新しい年だからと言うわけではないけれど、もう一度70’sを復習しておきたいと思う。
80sがブームになったが、80sを生きた身には決して良い時代だと思わない。バブルにまみれて勘違いしただけの時代だった。
そんな時代に芸術ぶって芸能人が猫も杓子もアーティストと自称していたが、そのほとんどは芸術家ではなかった。
70sの方がよほどアバンギャルドだったと思う。
さて70年代を代表する音楽としてディスコ・ミュージックとクロスオーバー/フュージョンがある。クロスオーバー系がとくに好きなので、折に触れて取り上げたいと思う。
最初は代表的クロスオーバー・バンドであるザ・クルセイダーズを挙げよう。
テキサス州ヒューストンからロスアンジェルスに進出した60年代は「ザ・ジャズ・クルセイダーズ」という名でハードバップ・ジャズを演奏するグループだった。

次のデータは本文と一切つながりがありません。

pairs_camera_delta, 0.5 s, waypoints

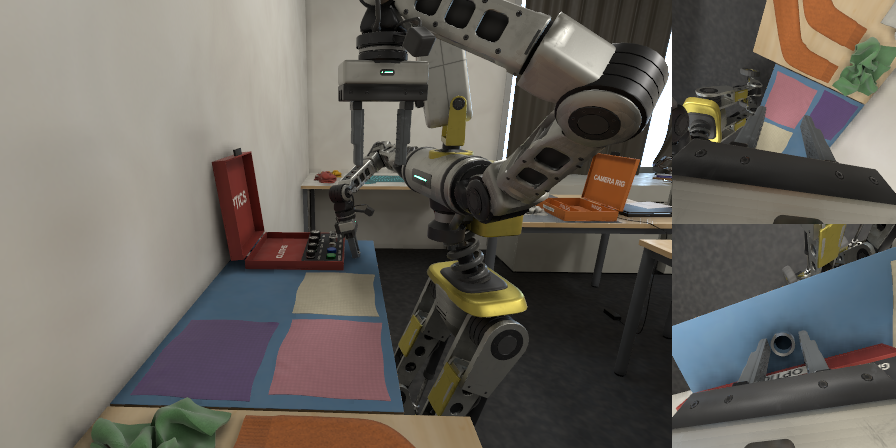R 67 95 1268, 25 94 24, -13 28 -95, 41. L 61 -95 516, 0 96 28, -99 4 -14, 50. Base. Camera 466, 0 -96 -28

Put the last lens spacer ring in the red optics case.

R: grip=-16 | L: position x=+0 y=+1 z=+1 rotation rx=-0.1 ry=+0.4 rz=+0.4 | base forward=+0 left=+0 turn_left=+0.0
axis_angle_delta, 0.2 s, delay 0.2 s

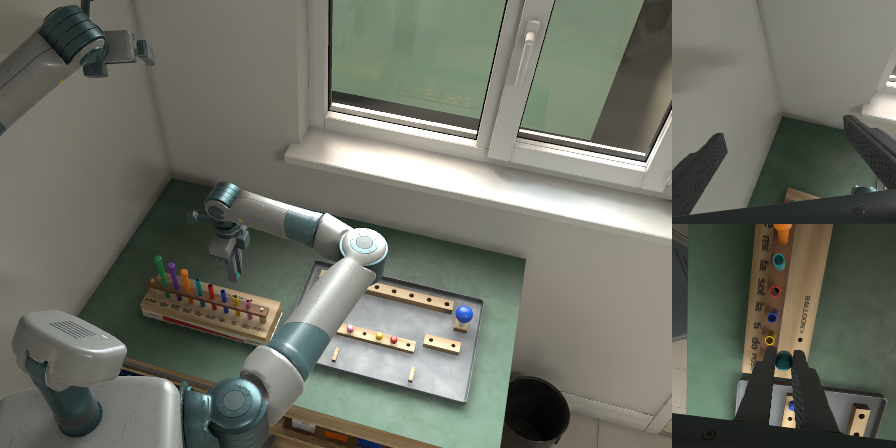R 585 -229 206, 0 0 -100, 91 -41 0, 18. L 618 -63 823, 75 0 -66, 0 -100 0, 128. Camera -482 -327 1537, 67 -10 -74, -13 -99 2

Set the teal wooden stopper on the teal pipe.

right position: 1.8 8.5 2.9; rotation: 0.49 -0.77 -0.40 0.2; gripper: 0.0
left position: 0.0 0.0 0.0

パーソネルはジョー・サンプル(key)、ウィントン・フェルダー(ts)、スティクス・フーパー(ds)、ウェイン・ヘンダーソン(tb)の知る人ぞ知る変形二管カルテットだった。
音楽ファンにはジャズ・クルセイダーズ時代を懐かしむ者も多い。
1971年に「ザ・クルセイダーズ」に名称変更してギターにラリー・カールトン、ベースにロバート・ポップウェルを加えて時流に乗ったジャズ・ファンクを演奏するようになってから、若者にも人気が出るようになった。
1974年にはサザンロックやブラックミュージック色を強くした「サザン・コンフォート」(Southern Comfort)と題する二枚組LPをブルーサム・レーベルから発売する。
サザン・コンフォートとは19世紀末にニューオリンズで作られた甘口だが強めのリキュールのことで、南部の安らぎという意味がある。ジャニス・ジョプリンご愛飲のお酒だった。
ラリー・カールトンが地味なバッキングに徹した盤だったが、大ヒットしてジャズ・アルバム・チャート第1位、R&Bアルバムチャート第3位に達する。
この盤はアメリカだけでなく、日本でもヒットして、80年代フュージョンを嫌う輩にもいまだ愛され続けている。